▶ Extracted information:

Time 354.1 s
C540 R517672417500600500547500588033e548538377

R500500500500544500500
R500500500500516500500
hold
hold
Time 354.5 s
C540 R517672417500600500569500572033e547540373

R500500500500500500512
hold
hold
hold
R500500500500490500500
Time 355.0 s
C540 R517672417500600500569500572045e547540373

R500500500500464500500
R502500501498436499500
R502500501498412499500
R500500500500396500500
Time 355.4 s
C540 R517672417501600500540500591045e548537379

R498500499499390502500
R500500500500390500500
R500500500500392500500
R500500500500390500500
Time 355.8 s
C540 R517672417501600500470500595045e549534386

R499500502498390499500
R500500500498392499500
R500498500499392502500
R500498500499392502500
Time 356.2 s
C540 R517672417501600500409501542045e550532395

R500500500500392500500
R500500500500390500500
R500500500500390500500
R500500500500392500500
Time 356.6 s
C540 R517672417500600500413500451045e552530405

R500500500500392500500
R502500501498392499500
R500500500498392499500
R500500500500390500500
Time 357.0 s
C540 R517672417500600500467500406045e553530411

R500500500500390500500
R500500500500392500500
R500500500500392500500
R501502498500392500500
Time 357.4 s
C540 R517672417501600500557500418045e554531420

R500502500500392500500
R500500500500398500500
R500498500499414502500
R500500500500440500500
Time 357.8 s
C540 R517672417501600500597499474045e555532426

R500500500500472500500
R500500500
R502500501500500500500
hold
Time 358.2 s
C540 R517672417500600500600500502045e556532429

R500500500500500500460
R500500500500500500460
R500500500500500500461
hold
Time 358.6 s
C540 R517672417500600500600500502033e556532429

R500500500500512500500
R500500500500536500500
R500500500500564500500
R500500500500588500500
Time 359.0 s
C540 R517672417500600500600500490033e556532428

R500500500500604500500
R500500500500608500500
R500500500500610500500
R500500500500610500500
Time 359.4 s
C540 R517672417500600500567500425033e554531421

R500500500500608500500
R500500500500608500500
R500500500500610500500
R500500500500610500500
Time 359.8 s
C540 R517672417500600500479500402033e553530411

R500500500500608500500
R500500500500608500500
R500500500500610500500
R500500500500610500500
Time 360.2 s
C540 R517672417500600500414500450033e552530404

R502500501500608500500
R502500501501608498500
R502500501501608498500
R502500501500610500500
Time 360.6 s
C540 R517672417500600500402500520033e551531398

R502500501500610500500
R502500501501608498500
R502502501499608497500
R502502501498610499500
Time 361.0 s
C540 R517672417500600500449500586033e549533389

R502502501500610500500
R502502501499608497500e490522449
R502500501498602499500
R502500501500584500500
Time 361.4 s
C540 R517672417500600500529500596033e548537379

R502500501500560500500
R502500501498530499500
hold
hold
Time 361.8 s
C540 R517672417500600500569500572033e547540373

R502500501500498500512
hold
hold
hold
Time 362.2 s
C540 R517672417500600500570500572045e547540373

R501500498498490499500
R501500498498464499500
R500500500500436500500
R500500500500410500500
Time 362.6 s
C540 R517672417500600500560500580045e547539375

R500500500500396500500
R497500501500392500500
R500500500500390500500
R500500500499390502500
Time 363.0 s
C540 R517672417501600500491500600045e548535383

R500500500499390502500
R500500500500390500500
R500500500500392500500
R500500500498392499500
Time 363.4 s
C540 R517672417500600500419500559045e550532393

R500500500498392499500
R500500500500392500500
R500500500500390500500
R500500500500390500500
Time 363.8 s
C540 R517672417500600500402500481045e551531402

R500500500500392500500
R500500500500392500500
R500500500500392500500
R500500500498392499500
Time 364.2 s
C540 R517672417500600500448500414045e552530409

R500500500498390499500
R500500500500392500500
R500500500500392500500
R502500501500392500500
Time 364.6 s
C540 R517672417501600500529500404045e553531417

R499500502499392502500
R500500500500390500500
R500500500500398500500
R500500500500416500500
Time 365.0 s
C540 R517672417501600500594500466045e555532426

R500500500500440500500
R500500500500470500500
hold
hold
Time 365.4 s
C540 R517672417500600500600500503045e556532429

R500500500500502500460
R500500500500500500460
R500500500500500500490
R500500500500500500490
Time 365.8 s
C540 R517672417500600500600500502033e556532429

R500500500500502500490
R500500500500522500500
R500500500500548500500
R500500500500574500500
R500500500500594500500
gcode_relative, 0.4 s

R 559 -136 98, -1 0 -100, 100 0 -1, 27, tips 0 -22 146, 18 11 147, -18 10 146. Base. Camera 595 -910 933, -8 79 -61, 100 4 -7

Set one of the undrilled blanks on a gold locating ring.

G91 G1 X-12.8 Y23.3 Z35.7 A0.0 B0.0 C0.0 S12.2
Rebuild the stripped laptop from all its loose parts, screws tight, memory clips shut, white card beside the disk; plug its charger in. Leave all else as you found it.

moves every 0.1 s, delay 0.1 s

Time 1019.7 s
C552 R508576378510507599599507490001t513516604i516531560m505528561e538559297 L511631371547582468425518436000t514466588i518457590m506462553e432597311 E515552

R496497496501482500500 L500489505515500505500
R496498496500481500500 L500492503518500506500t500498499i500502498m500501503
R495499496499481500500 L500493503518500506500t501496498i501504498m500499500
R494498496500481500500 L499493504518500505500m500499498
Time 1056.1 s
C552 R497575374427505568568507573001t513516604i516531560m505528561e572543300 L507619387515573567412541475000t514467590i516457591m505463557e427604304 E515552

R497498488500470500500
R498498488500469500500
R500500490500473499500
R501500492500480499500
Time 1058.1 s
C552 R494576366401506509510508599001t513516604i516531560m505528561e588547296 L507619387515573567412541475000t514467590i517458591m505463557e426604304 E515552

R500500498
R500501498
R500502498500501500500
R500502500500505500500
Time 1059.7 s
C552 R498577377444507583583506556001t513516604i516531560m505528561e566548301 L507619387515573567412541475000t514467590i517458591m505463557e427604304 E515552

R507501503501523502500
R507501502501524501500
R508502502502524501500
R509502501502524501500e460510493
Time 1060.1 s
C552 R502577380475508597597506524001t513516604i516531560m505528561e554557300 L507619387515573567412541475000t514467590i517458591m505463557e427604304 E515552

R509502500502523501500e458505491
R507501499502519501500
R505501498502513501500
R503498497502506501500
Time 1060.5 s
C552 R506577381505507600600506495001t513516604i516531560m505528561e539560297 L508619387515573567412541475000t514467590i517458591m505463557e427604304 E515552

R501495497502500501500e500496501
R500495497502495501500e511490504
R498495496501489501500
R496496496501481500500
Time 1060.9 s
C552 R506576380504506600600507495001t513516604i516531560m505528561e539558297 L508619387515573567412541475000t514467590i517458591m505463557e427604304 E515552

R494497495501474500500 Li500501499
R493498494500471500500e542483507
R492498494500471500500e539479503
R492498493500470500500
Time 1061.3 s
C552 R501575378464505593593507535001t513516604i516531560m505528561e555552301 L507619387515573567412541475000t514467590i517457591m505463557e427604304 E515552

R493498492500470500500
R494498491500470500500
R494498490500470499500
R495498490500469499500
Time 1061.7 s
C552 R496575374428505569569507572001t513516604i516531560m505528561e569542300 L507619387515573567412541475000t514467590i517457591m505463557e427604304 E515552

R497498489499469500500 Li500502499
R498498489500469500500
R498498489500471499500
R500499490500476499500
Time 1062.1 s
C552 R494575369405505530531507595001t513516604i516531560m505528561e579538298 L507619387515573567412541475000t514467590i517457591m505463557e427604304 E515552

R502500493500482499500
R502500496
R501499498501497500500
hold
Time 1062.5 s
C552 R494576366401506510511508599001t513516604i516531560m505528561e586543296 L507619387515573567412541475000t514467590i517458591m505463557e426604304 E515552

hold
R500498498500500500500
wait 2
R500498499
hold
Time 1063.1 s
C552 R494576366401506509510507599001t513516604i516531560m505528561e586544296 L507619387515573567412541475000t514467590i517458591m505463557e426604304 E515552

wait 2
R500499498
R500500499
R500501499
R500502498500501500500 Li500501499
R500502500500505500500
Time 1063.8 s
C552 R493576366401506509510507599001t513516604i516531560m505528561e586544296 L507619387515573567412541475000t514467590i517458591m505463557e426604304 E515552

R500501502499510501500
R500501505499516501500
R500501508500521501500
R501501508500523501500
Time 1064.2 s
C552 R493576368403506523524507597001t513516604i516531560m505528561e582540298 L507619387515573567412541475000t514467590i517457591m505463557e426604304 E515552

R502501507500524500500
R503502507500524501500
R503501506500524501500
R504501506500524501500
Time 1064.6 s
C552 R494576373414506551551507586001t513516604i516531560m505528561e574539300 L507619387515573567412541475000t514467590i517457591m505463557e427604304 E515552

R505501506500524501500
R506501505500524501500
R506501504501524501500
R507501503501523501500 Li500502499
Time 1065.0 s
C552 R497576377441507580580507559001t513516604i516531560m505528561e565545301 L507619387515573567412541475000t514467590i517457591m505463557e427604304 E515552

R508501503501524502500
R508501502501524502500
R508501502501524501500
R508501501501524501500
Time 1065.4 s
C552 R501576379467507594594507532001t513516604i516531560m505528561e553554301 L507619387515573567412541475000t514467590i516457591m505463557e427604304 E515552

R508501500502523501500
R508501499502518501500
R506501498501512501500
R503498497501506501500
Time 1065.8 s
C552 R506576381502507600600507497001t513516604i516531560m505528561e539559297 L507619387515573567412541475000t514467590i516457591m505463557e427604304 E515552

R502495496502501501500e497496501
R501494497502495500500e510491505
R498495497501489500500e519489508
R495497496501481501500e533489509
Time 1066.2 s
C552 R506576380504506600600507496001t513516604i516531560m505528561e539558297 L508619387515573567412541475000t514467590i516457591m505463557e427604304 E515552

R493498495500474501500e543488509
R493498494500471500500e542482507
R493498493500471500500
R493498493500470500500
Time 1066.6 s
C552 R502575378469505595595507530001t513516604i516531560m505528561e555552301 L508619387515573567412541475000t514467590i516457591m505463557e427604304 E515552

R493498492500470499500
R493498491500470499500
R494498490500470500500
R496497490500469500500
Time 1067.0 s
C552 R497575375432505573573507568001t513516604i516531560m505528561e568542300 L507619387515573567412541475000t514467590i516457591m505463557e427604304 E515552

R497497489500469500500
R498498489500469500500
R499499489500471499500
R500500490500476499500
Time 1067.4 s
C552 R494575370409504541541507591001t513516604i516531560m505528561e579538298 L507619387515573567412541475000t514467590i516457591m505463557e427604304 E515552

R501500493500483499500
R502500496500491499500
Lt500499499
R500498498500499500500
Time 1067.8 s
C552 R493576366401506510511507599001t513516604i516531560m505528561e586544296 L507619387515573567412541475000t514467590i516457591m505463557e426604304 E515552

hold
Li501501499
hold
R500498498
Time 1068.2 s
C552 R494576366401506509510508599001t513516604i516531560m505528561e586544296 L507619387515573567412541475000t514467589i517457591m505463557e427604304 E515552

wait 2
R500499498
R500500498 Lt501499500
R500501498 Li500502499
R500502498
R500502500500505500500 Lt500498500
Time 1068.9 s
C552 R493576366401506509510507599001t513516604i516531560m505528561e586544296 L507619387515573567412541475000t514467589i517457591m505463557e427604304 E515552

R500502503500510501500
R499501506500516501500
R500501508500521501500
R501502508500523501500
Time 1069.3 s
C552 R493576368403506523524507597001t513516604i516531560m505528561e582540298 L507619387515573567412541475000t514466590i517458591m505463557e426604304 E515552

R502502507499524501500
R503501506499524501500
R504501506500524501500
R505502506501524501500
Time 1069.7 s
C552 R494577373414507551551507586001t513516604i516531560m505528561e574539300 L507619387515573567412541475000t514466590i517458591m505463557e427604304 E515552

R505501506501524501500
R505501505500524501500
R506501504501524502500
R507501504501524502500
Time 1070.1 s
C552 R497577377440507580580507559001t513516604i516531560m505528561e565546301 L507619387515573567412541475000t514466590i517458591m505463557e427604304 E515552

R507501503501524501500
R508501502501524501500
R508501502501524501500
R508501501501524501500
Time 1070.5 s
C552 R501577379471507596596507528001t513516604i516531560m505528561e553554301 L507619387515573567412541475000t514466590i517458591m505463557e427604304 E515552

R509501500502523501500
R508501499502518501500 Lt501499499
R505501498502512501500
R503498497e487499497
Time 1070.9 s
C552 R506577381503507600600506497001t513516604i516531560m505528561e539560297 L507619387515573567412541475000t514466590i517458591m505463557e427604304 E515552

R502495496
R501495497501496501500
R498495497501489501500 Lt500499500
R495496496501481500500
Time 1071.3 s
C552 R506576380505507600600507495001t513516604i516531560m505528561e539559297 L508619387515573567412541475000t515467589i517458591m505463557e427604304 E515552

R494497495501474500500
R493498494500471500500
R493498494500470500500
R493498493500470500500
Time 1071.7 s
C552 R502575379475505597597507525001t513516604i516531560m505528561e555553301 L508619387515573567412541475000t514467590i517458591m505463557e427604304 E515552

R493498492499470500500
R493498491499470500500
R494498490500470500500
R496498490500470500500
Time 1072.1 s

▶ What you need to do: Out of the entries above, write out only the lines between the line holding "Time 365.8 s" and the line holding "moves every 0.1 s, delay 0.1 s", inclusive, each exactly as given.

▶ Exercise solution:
Time 365.8 s
C540 R517672417500600500600500502033e556532429

R500500500500502500490
R500500500500522500500
R500500500500548500500
R500500500500574500500
R500500500500594500500
gcode_relative, 0.4 s

R 559 -136 98, -1 0 -100, 100 0 -1, 27, tips 0 -22 146, 18 11 147, -18 10 146. Base. Camera 595 -910 933, -8 79 -61, 100 4 -7

Set one of the undrilled blanks on a gold locating ring.

G91 G1 X-12.8 Y23.3 Z35.7 A0.0 B0.0 C0.0 S12.2
Rebuild the stripped laptop from all its loose parts, screws tight, memory clips shut, white card beside the disk; plug its charger in. Leave all else as you found it.

moves every 0.1 s, delay 0.1 s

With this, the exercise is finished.